These are the key concepts you need to understand to accurately answer the question.

Square Roots
Square roots are mathematical expressions used to find a value that, when multiplied by itself, results in the original number. For example, \(\sqrt{9}\) equals 3 because 3 times 3 equals 9. Square roots can often be simplified by factoring out perfect squares.

To simplify square roots effectively:
  • Identify the largest perfect square factor of the number under the square root.
  • Rewrite the square root as the product of the square roots of the factors.
  • Calculate the square root of the perfect square, simplifying the expression.
A good illustration is simplifying \(\sqrt{72} = \sqrt{36\times 2} = \sqrt{36}\times\sqrt{2} = 6\sqrt{2}\), where 36 is the largest perfect square factor of 72. Mastering this process makes complex expressions more manageable.
Combining Like Terms
Combining like terms is a fundamental algebraic process, crucial in simplifying expressions. It involves combining terms with the same variables or square roots. This helps to simplify and streamline calculations.

In the expression \(\sqrt{2} + 6\sqrt{2}\), both terms contain the same square root, \(\sqrt{2}\). By treating \(\sqrt{2}\) as a common factor, you can easily combine these terms:
  • Add or subtract the coefficients of the like terms.
  • Keep the common square root factor, in this case, \(\sqrt{2}\).
Therefore, \(\sqrt{2} + 6\sqrt{2} = (1+6)\sqrt{2} = 7\sqrt{2}\). Recognizing and combining like terms effectively transforms complex expressions into simpler ones.
Factoring Perfect Squares
Factoring perfect squares is a technique used to simplify expressions and equations by identifying numbers that can be expressed as the square of another number. This is particularly helpful in simplifying square root expressions.
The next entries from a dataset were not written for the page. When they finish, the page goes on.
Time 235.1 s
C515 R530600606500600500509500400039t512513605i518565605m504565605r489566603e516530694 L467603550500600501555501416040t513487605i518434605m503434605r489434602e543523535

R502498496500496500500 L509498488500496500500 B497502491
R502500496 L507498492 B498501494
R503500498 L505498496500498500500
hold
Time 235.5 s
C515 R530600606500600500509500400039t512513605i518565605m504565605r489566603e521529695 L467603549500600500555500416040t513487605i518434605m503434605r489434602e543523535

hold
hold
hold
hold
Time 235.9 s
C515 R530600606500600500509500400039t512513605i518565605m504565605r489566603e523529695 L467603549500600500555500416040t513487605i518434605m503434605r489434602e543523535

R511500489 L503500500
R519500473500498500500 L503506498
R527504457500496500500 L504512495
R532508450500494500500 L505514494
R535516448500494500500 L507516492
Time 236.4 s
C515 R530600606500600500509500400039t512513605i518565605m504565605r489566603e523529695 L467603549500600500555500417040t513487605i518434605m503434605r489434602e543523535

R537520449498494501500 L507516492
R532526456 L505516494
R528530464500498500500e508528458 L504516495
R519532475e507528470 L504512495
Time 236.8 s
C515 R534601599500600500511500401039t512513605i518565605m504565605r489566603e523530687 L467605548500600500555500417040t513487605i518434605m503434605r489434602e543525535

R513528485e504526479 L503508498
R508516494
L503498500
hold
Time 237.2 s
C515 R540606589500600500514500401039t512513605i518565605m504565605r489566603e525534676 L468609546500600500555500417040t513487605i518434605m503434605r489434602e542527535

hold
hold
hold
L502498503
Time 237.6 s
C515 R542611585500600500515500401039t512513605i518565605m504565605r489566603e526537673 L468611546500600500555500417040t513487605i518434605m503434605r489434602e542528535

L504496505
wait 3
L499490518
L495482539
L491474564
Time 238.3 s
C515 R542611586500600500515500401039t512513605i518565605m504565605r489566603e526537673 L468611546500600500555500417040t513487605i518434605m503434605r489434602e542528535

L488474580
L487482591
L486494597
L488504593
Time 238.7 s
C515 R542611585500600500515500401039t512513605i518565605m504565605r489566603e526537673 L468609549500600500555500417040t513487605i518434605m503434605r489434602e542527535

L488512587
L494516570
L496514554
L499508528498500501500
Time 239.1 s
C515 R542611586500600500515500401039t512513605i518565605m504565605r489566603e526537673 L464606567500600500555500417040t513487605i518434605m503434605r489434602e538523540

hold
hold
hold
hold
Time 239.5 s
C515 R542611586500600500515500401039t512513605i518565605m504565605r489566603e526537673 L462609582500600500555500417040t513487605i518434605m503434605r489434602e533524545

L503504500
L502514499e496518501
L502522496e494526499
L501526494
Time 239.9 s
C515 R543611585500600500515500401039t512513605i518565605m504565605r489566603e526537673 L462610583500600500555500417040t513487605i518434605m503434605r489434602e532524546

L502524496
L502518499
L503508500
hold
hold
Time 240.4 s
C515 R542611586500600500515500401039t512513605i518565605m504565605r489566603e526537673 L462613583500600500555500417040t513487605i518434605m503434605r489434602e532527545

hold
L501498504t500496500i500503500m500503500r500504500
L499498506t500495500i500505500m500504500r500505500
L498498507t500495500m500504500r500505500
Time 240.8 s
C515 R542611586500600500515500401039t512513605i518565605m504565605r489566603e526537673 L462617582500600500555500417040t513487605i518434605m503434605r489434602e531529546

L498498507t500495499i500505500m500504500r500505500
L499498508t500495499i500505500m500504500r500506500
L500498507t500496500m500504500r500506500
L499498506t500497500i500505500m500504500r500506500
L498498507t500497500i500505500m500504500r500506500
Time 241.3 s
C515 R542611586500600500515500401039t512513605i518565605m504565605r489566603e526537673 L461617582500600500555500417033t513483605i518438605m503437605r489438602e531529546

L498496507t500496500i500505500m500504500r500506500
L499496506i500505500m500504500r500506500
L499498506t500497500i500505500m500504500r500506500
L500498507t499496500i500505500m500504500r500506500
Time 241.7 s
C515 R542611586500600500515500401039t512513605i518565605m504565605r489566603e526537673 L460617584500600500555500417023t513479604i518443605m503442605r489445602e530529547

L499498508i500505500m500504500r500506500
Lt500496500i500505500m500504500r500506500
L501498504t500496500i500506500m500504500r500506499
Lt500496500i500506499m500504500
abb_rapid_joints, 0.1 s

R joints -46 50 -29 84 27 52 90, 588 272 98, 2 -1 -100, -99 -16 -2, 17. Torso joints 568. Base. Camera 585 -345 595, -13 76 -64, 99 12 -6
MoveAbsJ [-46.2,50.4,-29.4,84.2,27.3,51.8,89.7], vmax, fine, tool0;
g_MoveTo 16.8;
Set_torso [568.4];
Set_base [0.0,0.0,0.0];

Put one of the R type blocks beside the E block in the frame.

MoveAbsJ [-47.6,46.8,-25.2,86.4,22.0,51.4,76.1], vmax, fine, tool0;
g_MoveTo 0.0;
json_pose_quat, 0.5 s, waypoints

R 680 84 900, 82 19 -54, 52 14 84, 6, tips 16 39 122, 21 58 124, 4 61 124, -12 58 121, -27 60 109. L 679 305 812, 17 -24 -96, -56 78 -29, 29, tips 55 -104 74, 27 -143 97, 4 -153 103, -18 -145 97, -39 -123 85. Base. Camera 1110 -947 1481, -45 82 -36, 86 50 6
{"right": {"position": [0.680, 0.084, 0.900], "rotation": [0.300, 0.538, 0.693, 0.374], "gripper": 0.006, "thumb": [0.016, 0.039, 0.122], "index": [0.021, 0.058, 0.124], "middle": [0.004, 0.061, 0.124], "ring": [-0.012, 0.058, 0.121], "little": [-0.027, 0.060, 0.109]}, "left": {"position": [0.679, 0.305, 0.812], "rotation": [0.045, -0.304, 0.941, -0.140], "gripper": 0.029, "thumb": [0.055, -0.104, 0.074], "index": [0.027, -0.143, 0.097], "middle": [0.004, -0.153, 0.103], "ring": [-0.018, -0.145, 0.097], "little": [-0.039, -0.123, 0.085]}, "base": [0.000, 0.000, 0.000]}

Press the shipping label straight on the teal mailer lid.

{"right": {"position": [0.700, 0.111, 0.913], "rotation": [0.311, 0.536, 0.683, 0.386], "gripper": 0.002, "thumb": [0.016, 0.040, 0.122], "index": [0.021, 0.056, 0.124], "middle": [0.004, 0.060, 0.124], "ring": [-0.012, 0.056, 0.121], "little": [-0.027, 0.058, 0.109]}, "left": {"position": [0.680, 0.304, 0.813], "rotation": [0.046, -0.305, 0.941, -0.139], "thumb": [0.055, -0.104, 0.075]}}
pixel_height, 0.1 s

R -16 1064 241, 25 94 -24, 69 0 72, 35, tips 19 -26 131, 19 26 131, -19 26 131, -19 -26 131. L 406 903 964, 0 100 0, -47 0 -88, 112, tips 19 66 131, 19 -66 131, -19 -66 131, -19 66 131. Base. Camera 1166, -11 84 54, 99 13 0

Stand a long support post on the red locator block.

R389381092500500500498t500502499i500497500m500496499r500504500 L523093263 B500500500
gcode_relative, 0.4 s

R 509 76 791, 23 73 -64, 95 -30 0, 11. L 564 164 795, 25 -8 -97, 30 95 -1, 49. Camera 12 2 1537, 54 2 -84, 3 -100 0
A perfect square is a number where the square root is an integer. For example, 36 is a perfect square because \(6 \times 6 = 36\). By factoring perfect squares within square roots, you can break down expressions for easier manipulation:
  • Find the perfect square factor within the expression under the root.
  • Express the number as a product of its perfect square factor and another number.
  • Simplify by separating the factors into separate square roots, reducing the perfect square factor.
This operation helped us to simplify \(\sqrt{72}\) to \(6\sqrt{2}\). Factoring perfect squares streamlines work with square roots.
Squaring Both Sides
Squaring both sides is a powerful technique in mathematics giving us a way to solve equations, check equality, or eliminate square roots. By squaring, you ensure the equality holds true and verify complex expressions.

To apply this method:
  • Square each side of the equation to eliminate square roots or to show equivalence.
  • Multiply the squared terms appropriately.
  • Check if resulting values are equal on both sides of the equation.
In our example, after simplifying and combining like terms, we squared both sides of \(7\sqrt{2} = \sqrt{98}\), resulting in \(49 \times 2 = 98\) to confirm their equality. By performing this algebraic twist, you can often simplify the equation-solving process or validate expressions.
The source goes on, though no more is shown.